Mr Koo argues that those who criticise the fiscal deficits miss the point. Without them, the country would have fallen into a depression, instead of a prolonged period of weak demand. The alternative would have been to run a bigger current account surplus. But that would have required a weaker exchange rate. Japan would have had to follow China’s exchange rate policies. The US would surely have gone berserk.
Yet Mr Koo’s argument has a weakness. It explains neither why the huge debt overhangs emerged in the first place, nor why Japan has proved so vulnerable to the global shock, now that the corporate sector’s balance-sheet adjustment is at last largely completed (see chart).
My own view is that the underlying structural problem has been the combination of excessive corporate savings (retained earnings) and diminished investment opportunities, once catch-up growth was over. As Andrew Smithers of London-based Smithers & Co notes, Japan’s private non-residential fixed investment was 20 per cent of GDP in 1990, close to double the US share. This has fallen to 13 per cent after a modest resurgence in the 2000s. But no comparable decline has occurred in corporate retained earnings. In the 1980s, the challenge of absorbing these savings was met by monetary policy, which drove the cost of borrowing to zero and sustained wasteful investment. In the 2000s, the challenge was met by an export and investment boom, driven largely by trade with China (see chart).

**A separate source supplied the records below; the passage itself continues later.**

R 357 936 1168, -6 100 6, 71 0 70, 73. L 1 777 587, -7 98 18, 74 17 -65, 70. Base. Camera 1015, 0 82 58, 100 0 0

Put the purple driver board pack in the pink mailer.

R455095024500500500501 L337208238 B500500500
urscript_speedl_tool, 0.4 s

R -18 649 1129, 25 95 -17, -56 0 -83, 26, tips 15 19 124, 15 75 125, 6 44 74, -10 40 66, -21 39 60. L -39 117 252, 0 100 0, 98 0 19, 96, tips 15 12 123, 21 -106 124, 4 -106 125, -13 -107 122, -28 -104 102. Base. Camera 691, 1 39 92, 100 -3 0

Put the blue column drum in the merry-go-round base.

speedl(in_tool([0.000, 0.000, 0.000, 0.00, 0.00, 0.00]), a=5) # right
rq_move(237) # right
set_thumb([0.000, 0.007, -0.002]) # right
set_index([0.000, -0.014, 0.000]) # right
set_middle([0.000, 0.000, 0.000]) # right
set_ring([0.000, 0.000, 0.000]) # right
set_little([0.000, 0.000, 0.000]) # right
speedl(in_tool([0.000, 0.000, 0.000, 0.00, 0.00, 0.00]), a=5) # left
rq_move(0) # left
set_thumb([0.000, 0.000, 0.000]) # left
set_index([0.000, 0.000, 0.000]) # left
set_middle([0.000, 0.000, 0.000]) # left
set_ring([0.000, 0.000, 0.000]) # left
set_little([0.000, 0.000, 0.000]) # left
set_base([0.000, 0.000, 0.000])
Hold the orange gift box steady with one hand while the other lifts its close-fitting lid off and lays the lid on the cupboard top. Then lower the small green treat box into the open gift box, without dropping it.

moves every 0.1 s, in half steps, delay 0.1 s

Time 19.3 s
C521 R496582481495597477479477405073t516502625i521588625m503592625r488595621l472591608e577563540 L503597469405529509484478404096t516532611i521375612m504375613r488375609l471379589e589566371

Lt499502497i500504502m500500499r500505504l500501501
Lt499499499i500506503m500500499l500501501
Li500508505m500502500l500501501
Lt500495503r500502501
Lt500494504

Then came the current global economic crisis, which savaged exports and investment and generated a huge recession. With a peak-to-trough contraction of GDP of 8.6 per cent, Japan suffered the biggest recession in the Group of Seven high-income countries. In 2009, according to the Organisation for Economic Co-operation and Development, the decline in net exports would have shrunk the economy by 1.8 per cent on its own.
Japan’s aim now must be to achieve domestically driven growth. The most important requirement is a big reduction in corporate saving. Mr Smithers argues that this will happen naturally, since savings are largely capital consumption, itself the product of the history of excessive investment. I would add that if ever an economy needed a market in corporate control, to shift cash out of the hands of sleepy managements, Japan is it. Not being beholden to Japan’s corporate establishment, the new government should adopt policies that would change corporate behaviour, at last.

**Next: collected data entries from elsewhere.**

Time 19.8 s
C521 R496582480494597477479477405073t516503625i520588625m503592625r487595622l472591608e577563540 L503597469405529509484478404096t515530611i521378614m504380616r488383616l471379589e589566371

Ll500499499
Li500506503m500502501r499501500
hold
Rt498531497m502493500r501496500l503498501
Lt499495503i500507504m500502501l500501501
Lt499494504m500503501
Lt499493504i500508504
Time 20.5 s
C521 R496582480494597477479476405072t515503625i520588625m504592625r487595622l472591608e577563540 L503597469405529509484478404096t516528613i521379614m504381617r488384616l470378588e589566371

It is also time to stop the deflation. To achieve this result, the Bank of Japan must co-operate with the government to avoid an excessive strengthening of the exchange rate. The recent strength of the yen should have led to far more aggressive monetary policies. Once Japan has significant inflation at last – 2 per cent is a bare minimum – the country would have the negative real interest rates it still needs.
Meanwhile, the rest of the world has to wonder whether it is learning the lessons from Japan’s fall from economic grace. Japan’s experience strongly suggests that even sustained fiscal deficits, zero interest rates and quantitative easing will not lead to soaring inflation in post-bubble economies suffering from excess capacity and a balance-sheet overhang, such as the US. It also suggests that unwinding from such excesses is a long-term process.

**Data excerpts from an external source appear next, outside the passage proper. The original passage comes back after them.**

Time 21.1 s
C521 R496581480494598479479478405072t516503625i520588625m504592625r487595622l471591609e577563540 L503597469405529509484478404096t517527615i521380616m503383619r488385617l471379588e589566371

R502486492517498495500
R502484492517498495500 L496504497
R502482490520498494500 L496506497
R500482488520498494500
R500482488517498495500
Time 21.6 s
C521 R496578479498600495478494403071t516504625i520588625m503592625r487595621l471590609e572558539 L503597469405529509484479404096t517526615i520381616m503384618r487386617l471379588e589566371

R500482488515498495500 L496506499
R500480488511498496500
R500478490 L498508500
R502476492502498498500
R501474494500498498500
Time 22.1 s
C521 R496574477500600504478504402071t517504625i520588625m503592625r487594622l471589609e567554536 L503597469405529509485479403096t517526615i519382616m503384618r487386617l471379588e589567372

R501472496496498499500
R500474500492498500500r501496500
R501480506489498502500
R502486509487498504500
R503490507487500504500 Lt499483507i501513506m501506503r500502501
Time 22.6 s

Yet Japan’s experience also has a lesson for quite a different economy. It indicates that when very fast growth begins to slow in a catch-up economy with very high corporate savings and comparably high fixed investment, demand may well prove extremely difficult to manage. This is particularly true if the deliberate promotion of credit growth and asset price bubbles has been part of the mechanism used to sustain demand. And who needs to learn this vital lesson now? The answer is: China.